Privacy and security
Privacy and security concerns represent critical challenges in the spatial computing landscape. The integration of always-on cameras, precise location tracking, and 3D mapping of private spaces raises important questions about data ownership, access rights and user privacy. These concerns extend beyond traditional web browsing issues, as spatial computing brings digital tracking and monitoring directly into our physical world, requiring careful consideration of how personal data is captured, stored and shared.
Is spatial the next web?
The evolution of the World Wide Web is moving towards what experts call the Spatial Web, representing a transformative shift from traditional Web paradigms to an immersive, three-dimensional digital experience. The next Web is emerging as a fusion of physical spaces and digital assets, creating an environment where the internet surrounds us in our daily lives. This evolution is already visible in current technologies, such as Google’s and Apples’s AR cloud implementations, which allow users to place and interact with digital content in real-world locations.
As we move toward what some call the Spatial Internet—where our physical world is enriched with location-specific information—new challenges emerge in content enablement and service discovery. This evolution requires continuous geospatial service discovery mechanisms that can identify available services and relevant content around users, personalized search capabilities, and content filtering systems that ideally aren't controlled by a single entity.
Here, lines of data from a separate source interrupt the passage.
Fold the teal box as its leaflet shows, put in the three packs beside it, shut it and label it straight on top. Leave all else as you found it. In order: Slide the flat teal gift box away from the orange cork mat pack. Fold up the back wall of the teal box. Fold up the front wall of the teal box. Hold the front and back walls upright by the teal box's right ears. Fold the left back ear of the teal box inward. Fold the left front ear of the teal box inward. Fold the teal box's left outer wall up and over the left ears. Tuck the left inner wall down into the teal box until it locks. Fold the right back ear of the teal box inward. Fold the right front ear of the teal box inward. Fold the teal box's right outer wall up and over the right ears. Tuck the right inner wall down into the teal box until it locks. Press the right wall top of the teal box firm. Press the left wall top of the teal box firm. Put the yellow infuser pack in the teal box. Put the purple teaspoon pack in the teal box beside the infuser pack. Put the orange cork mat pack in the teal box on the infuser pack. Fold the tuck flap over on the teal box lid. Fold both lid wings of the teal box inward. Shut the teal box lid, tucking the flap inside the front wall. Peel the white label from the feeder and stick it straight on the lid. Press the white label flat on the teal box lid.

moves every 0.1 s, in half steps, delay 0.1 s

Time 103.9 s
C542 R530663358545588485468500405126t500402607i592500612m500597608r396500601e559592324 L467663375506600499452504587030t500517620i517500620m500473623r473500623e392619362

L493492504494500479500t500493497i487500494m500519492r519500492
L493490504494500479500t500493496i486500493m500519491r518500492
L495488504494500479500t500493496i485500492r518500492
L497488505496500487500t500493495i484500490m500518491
Drawing inspiration from the World Wide Web's successful design principles, the future of the Spatial Web must embrace openness and interoperability, avoiding centralized control in favor of interconnected platforms. As Tim Berners-Lee noted, information systems naturally evolve from small, isolated beginnings to merged, interconnected networks. This democratic approach to content creation and consumption, where anyone can contribute and access spatial experiences without central oversight, will be crucial for mass adoption and the sustainable growth of the Spatial Web ecosystem, much as the traditional Web has flourished through its decentralized nature.
Spatial computing intertwined with the network will emerge as the connective technology between the physical, digital and human worlds. With an open and interoperable structure, data privacy and security, and the evolution of our devices to understand the physical world around us, spatial computing has the potential to be the arena in which AI assistants truly become integrated into our daily lives, both at work and at home. Just as the internet revolutionized almost every aspect of life and culture, so will the Spatial Internet. As with all nascent technologies those entities that participate in the early development of spatial computing will have the greatest power to shape its ultimate evolution.